Title: Draw a Sierpinski carpet fractal in Python and PIL
These earlier posts described shapes described by Wacław Sierpiński (1882 - 1969).
Sierpiński did a lot of other interesting things including defining the Sierpiński gasket and the Sierpiński carpet. This post explains how you can draw the Sierpiński carpet in Python and PIL.
As is usually the case, much of the program's code is dedicated to controlling the user interface and arranging things nicely. You can download the example to see those details. This post focuses on the fractal-drawing code.
The following make_carpet function creates the carpet image.
def make_carpet(self, depth, wid, hgt, fg, bg):
'''Make the carpet image.'''
# Make the image, initially filled with the fg color.
image = Image.new('RGB', (wid, hgt), fg)
dr = ImageDraw.Draw(image)
# Recursively draw the carpet.
self.remove_center(depth, dr, bg, 0, 0, wid, wid)
return image
This code creates an image of the desired size and fills it with the indicated foreground color fg. It then calls the following remove_center method to remove the rectangle's middle.

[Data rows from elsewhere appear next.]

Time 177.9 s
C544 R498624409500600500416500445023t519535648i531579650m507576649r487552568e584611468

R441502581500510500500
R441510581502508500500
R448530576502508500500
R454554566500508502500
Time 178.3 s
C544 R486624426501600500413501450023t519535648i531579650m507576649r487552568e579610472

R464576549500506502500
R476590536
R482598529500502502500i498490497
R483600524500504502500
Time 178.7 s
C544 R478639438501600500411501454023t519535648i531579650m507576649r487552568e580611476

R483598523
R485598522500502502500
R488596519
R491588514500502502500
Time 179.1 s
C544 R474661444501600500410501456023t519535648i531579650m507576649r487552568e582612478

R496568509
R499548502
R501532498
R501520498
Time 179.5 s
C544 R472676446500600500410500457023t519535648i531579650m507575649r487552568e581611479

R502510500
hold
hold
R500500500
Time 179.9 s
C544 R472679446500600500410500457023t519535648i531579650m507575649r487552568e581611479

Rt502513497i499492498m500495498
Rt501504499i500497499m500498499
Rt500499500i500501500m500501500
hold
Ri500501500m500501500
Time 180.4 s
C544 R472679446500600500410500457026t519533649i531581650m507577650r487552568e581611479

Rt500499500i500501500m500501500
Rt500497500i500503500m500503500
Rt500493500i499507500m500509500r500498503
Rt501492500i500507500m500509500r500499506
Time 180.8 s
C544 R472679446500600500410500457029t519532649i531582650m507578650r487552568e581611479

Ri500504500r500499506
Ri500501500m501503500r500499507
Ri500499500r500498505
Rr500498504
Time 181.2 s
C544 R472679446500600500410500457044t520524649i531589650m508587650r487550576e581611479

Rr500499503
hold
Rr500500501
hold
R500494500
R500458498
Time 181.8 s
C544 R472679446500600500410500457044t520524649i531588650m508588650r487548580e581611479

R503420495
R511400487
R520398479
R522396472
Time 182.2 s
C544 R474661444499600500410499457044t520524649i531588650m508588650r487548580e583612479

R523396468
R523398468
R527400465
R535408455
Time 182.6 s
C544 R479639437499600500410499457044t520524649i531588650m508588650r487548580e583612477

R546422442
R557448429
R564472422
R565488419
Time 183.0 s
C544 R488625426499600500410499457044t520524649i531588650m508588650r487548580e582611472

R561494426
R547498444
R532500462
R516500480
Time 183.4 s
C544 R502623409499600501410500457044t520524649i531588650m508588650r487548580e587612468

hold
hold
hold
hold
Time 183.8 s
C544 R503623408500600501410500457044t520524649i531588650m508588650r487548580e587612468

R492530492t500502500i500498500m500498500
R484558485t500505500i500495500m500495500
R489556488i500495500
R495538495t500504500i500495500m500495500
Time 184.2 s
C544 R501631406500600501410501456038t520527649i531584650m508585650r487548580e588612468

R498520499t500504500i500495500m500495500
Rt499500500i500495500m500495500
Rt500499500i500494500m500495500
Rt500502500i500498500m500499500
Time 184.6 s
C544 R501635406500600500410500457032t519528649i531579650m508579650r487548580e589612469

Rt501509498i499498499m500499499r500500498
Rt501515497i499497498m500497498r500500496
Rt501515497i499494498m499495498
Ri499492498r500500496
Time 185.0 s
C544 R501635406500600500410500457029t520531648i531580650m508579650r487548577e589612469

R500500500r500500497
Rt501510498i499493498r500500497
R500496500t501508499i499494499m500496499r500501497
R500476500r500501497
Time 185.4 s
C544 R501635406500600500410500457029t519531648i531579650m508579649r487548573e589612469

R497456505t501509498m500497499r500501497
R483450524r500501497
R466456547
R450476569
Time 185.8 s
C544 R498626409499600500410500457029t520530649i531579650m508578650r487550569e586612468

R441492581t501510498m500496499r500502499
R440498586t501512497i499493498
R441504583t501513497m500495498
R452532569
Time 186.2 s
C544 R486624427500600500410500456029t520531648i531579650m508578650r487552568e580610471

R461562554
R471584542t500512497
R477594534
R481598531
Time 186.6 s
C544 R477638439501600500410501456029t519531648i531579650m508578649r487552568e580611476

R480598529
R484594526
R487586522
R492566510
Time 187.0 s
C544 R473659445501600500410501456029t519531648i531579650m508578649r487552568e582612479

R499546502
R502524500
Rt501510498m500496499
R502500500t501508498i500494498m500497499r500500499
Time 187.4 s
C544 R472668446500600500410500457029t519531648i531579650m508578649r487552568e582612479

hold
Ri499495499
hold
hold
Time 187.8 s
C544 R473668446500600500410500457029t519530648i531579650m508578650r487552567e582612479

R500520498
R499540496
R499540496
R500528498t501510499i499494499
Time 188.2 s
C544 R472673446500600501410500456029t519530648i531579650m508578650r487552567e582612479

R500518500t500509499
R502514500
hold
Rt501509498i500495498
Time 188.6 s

def remove_center(self, depth, dr, fill, xmin, ymin, xmax, ymax):
'''Clear the center of this area.'''
# Divide the area into 9 pieces.
x3 = (xmax - xmin) / 3 # 1/3 of the width and height.
y3 = (ymax - ymin) / 3
# Clear the center.
dr.rectangle(xy=(xmin + x3, ymin + y3, xmin + 2 * x3, ymin + 2 * y3),
fill=fill)
# See if should recurse.
depth -= 1
if depth >= 0:
for r in range(3):
for c in range(3):
if r != 1 or c != 1:
self.remove_center(depth, dr, fill,
xmin + x3 * c, ymin + y3 * r,
xmin + x3 * (c + 1), ymin + y3 * (r + 1))
The remove_center method calculates X and Y coordinates needed to divide the rectangle into nine pieces. It fills the middle piece with the given fill color.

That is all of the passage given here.